5.2 Having regard to the Guidance, the SRA, we and the firm agree the nature of conduct in this matter as more serious (score of three). This is because the firm should have been aware of its obligation to have in place a FWRA since June 2017. In addition, the majority of the firm's work falls within scope of the MLRs 2017. Therefore, the firm should have been familiar with the obligations imposed by the regulations and should have implemented strict adherence. Even though the firm has breached the regulations by not putting in place a FWRA until much later, it should have been prompted to do so when it submitted its declaration in June 2020.
5.3 The AML Investigation Officer (IO) considered including the breaches as identified in paragraph 2.3 above, as additional allegations against the firm. However, the IO considers it fair and proportionate to include these as aggravating factors only. Nevertheless, the firm's conduct has continued after it was and should have been known to be improper and formed a pattern of behaviour.
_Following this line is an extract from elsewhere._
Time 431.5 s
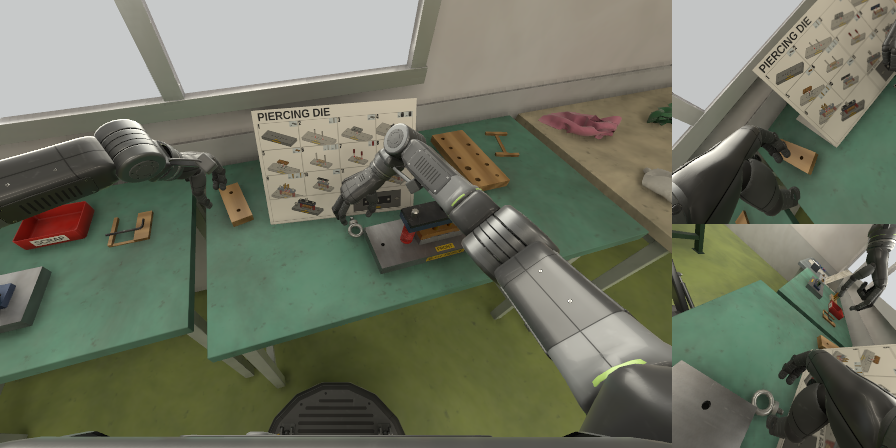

5.4 The firm has been carrying out a high percentage of high-risk conveyancing historically, but it has failed to have in place compliant PCPs for a period of over seven years. This is a serious breach too.
5.5 All firms and recognised sole practices which provide regulated legal services, must be authorised and regulated by the SRA, and in compliance with the regulations including published guidance and warning notices. There is no exception to this, and the firm failed to do this.
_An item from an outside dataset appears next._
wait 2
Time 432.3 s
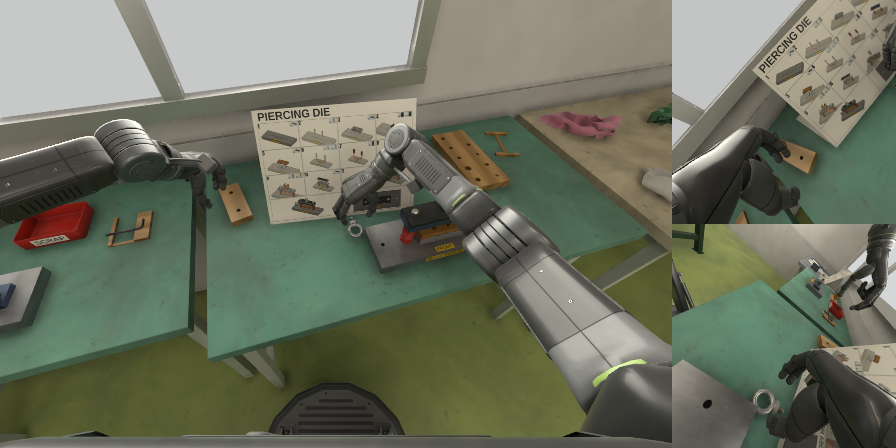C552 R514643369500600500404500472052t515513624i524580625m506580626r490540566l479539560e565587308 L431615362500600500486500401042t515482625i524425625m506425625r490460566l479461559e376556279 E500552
5.6 The firm has failed to meet the requirements of the regulations for many years. Although, the firm now has compliant documents in place, which are in proper use, the firm was left vulnerable for a significant period and this amounts to a serious breach.
5.7 The impact of harm or risk of harm score is assessed as being medium (score of four). This is because although there is no evidence of any harm being caused, as a result of the firm not having a FWRA (until December 2022) and compliant PCPs (until February 2025). Although these documents were not compliant until our DBR, given the nature of its work and the large percentage of in-scope work carried out, this suggests there was a potential to cause moderate impact by this conduct.
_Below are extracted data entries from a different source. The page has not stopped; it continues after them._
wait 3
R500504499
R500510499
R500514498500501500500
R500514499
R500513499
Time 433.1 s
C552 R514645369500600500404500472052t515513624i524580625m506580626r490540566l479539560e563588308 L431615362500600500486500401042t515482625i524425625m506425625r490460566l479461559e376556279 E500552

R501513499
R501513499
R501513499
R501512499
5.8 The ‘nature' of the conduct and the ‘impact of harm or risk of harm' added together give a score of seven. This places the penalty in Band 'C,' as directed by the Guidance, which indicates a broad penalty bracket of between 1.6% and 3.2% of the firm's annual domestic turnover.
5.9 Based on the evidence the firm has provided of its annual domestic turnover; this results in a basic penalty of £11,360.
5.10 The SRA considers that the basic penalty should be reduced to £9,656. This reflection reflects the firm's transparency and cooperation with the AML Proactive Supervision team and AML Investigations team, along with admitting and remedying the breaches.
5.11 The firm does not appear to have made any financial gain or received any other benefit as a result of its conduct. Therefore, no adjustment is necessary, and the financial penalty is £9,656.
6. Publication
6.1 Rule 9.2 of the SRA Regulatory and Disciplinary Procedure Rules states that any decision under Rule 3.1 or 3.2, including a Financial Penalty, shall be published unless the particular circumstances outweigh the public interest in publication.
6.2 The SRA considers it appropriate that this agreement is published as there are no circumstances that outweigh the public interest in publication, and it is in the interest of transparency in the regulatory and disciplinary process.
7. Acting in a way which is inconsistent with this agreement
7.1 The firm agrees that it will not act in any way which is inconsistent with this agreement, such as by denying responsibility for the conduct referred to above. This may result in a further disciplinary sanction.
7.2 Acting in a way which is inconsistent with this agreement may also constitute a separate breach of principles 2 and 5 of the Principles and paragraph 3.2 of the Code of Conduct for Firms.
8. Costs
8.1 The firm agrees to pay the costs of the SRA's investigation in the sum of £600. Such costs are due within 28 days of a statement of costs due being issued by the SRA.